Da draußen in der Welt, das ist das perfide, ist es in gewisser Weise umgekehrt: Die Sünde wird relativiert, dann kann man sie auch umarmen, das Sündigen sogar lieben, ist es doch „gottgegeben“, während derjenige, der den Sünder auf den richtigen Weg zu bringen versucht, gehasst wird. Und die, die uns da hassen, ohne das Korrektiv dessen, was Jesus sagt, überhaupt zu kennen, sind wir aufgefordert zu lieben, was auch bedeutet, sie als Sünder wahrzunehmen und ihnen die Wahrheit nahezubringen, die sie im Zweifel nicht hören wollen.

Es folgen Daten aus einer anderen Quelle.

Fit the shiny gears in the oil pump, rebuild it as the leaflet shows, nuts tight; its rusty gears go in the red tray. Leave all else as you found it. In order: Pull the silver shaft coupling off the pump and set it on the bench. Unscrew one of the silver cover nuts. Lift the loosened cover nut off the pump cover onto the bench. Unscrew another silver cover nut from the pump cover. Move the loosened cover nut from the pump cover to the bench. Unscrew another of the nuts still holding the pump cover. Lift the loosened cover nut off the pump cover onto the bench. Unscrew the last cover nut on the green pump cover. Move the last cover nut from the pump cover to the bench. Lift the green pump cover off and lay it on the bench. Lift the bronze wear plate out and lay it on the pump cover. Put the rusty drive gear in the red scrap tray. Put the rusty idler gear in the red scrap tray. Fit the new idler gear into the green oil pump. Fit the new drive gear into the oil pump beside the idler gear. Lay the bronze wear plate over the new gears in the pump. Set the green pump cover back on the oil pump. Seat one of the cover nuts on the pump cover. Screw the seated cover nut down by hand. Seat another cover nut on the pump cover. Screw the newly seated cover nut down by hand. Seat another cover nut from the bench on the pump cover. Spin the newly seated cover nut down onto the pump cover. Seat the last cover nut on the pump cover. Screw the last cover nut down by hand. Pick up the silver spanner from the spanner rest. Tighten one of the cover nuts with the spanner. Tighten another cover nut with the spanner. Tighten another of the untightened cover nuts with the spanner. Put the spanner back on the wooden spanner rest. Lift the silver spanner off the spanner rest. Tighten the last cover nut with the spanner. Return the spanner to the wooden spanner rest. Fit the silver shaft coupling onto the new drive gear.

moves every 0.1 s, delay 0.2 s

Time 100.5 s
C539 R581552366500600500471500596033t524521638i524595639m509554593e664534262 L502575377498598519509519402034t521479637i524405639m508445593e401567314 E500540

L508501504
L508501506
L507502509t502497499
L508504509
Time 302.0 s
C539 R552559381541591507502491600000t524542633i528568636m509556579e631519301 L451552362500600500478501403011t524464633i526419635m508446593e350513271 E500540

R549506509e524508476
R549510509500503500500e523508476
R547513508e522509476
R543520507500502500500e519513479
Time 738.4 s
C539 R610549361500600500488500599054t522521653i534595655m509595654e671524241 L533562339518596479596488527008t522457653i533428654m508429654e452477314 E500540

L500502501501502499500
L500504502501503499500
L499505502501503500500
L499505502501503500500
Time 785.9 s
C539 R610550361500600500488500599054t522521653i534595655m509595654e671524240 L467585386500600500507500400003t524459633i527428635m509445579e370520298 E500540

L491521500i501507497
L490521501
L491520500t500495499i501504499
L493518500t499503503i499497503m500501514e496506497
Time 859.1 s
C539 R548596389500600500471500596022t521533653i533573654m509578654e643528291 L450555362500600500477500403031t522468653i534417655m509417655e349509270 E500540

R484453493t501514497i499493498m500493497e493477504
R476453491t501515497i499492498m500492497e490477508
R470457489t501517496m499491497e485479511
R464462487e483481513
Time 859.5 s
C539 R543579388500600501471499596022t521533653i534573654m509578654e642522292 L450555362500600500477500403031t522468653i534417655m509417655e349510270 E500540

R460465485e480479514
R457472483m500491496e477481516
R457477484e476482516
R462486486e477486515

Wer wäre da nicht versucht, diesem Spagat auszuweichen, sich entweder auf die Wahrheit oder die Liebe (verstanden als Entgegenkommen) zu fokussieren, was entweder bedeutet, die Menschen in Sünde aufzugeben oder sie in ihrer Sünde zu belassen. Das Ergebnis ist das gleiche. Und darum ist es so wichtig, dass eine Synode, die sich um das Thema der Familie dreht und deren Augenmerk besonders auf den gestörten Familienkonstellationen liegt, sich dieses Spagates bewusst wird und sich nicht verleiten lässt, einen einfachen Weg zu suchen.

Wenn ich es recht betrachte: Wie gut, dass der Seelsorge-Papst Franziskus diese Synode einberufen hat und sie vom Theologen-Papst Benedikt im Gebet begleitet wird. Wir dürfen im Vertrauen auf den Heiligen Geist die Hoffnung haben, dass da etwas gutes herauskommt: Etwas, das wahr ist, das die Liebe Gottes zeigt und die Treue zu Christus bewahrt!